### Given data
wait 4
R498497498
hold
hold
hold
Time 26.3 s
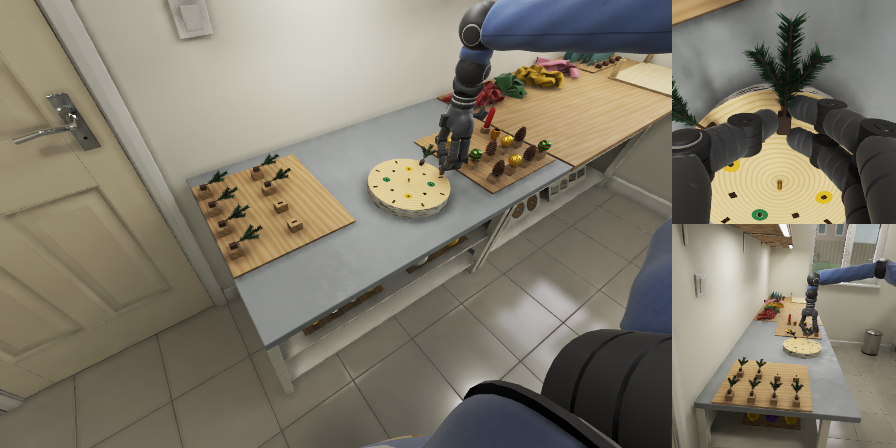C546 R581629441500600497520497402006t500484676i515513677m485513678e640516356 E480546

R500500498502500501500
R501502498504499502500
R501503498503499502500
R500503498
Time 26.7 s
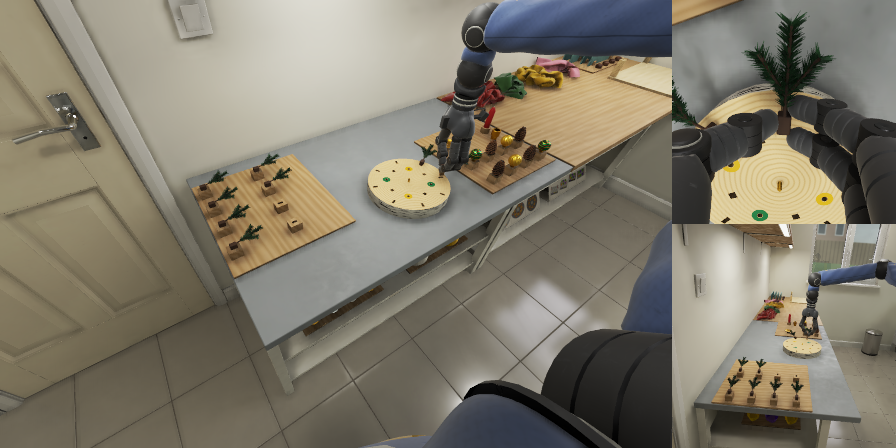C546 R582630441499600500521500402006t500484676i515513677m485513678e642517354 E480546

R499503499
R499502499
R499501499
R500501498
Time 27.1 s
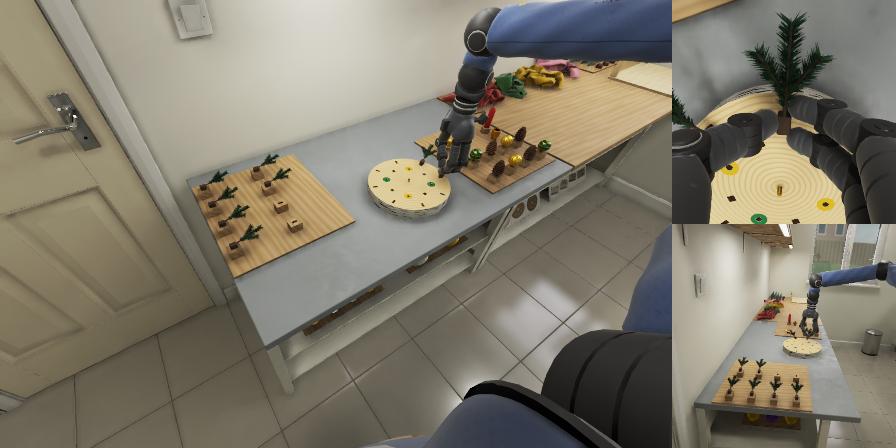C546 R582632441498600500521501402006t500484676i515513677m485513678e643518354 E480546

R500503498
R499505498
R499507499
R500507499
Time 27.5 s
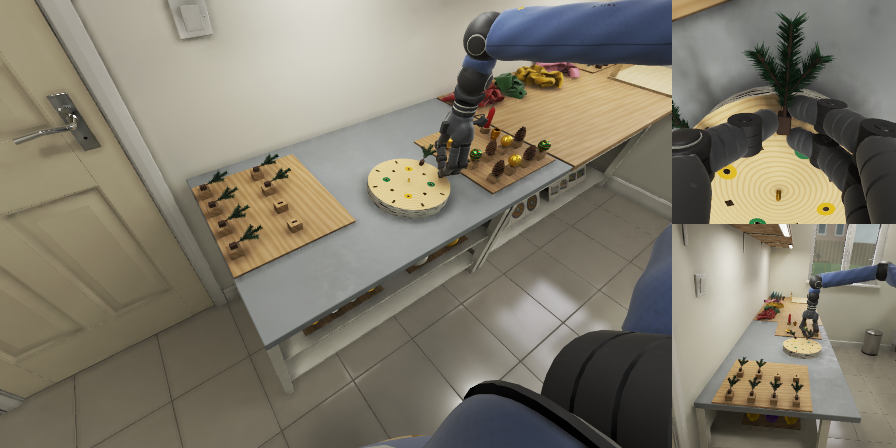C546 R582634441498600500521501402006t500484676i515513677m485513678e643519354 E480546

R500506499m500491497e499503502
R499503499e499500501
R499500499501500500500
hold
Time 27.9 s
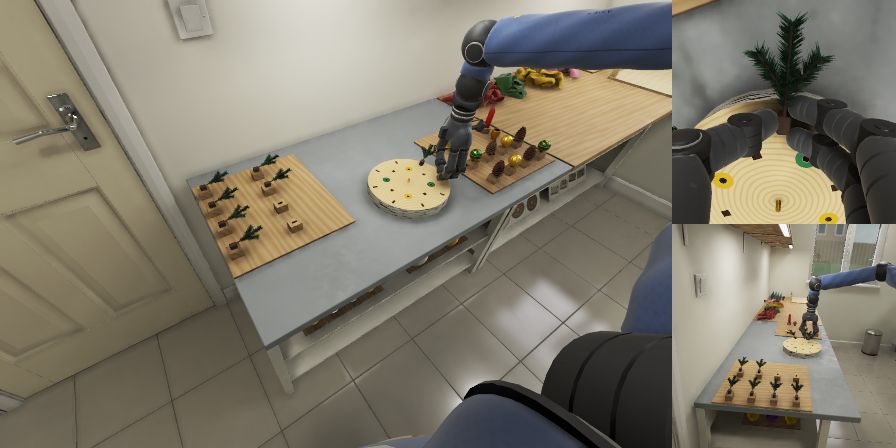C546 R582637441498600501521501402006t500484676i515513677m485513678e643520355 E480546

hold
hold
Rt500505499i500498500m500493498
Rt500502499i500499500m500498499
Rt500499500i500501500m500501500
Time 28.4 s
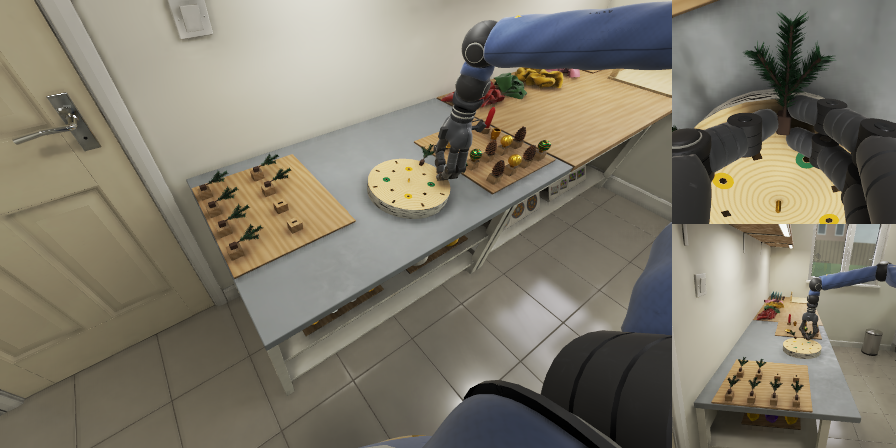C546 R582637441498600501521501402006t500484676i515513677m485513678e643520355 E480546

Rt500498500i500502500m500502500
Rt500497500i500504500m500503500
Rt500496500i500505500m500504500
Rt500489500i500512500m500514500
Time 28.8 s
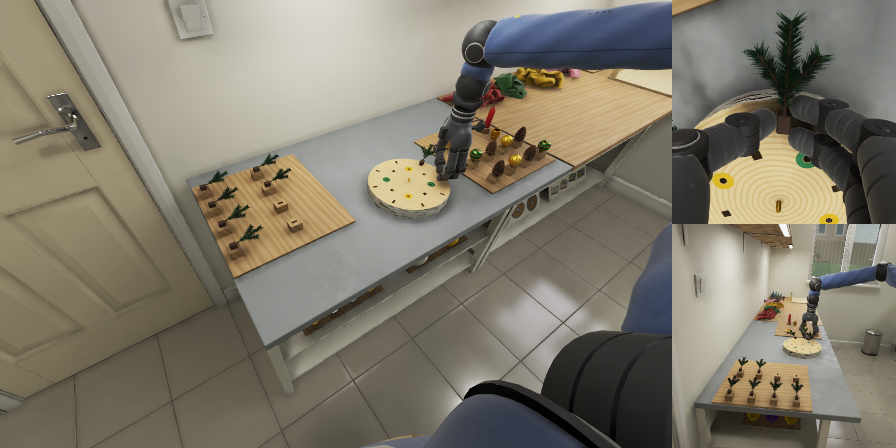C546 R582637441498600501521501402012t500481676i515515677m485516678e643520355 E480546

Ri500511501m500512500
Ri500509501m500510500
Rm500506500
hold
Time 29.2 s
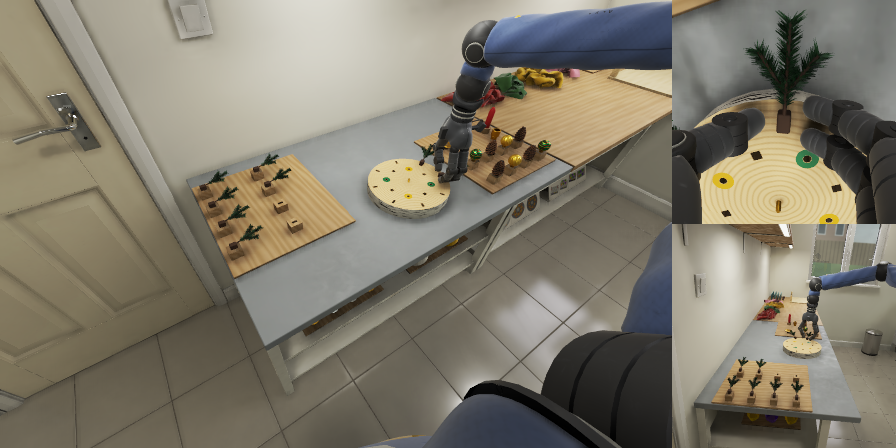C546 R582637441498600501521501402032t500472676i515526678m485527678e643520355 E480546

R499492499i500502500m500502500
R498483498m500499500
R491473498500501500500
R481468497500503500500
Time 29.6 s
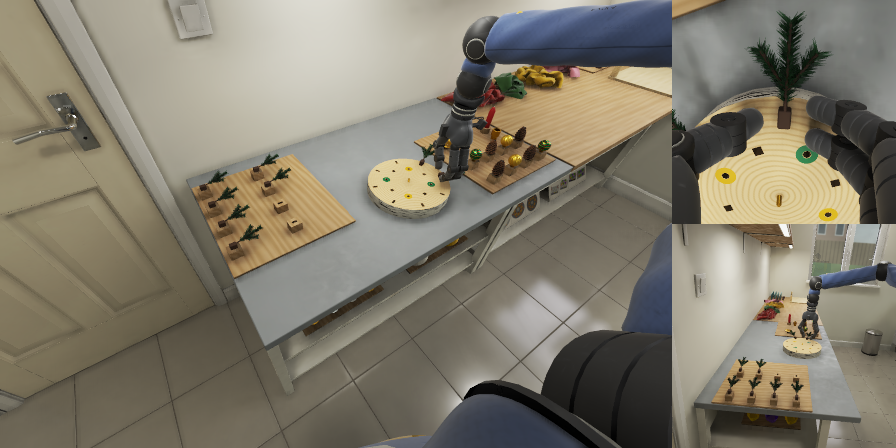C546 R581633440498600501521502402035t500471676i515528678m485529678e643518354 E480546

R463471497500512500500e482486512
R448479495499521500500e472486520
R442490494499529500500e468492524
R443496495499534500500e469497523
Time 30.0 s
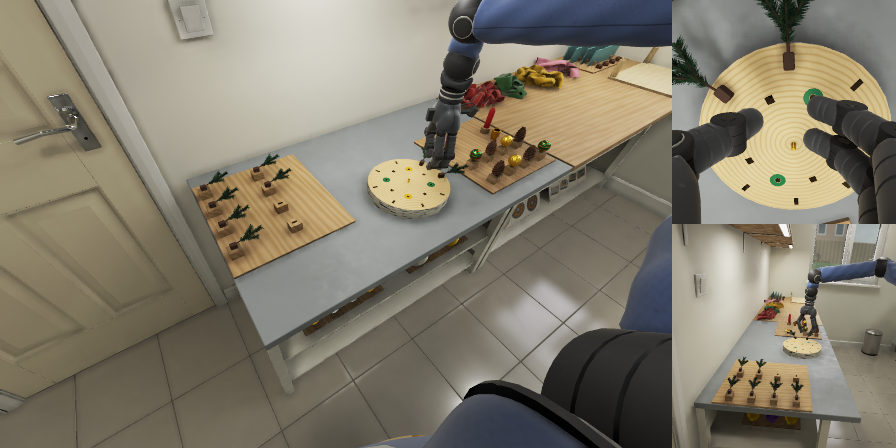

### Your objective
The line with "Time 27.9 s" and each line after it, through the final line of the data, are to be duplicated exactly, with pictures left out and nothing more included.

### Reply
Time 27.9 s
C546 R582637441498600501521501402006t500484676i515513677m485513678e643520355 E480546

hold
hold
Rt500505499i500498500m500493498
Rt500502499i500499500m500498499
Rt500499500i500501500m500501500
Time 28.4 s
C546 R582637441498600501521501402006t500484676i515513677m485513678e643520355 E480546

Rt500498500i500502500m500502500
Rt500497500i500504500m500503500
Rt500496500i500505500m500504500
Rt500489500i500512500m500514500
Time 28.8 s
C546 R582637441498600501521501402012t500481676i515515677m485516678e643520355 E480546

Ri500511501m500512500
Ri500509501m500510500
Rm500506500
hold
Time 29.2 s
C546 R582637441498600501521501402032t500472676i515526678m485527678e643520355 E480546

R499492499i500502500m500502500
R498483498m500499500
R491473498500501500500
R481468497500503500500
Time 29.6 s
C546 R581633440498600501521502402035t500471676i515528678m485529678e643518354 E480546

R463471497500512500500e482486512
R448479495499521500500e472486520
R442490494499529500500e468492524
R443496495499534500500e469497523
Time 30.0 s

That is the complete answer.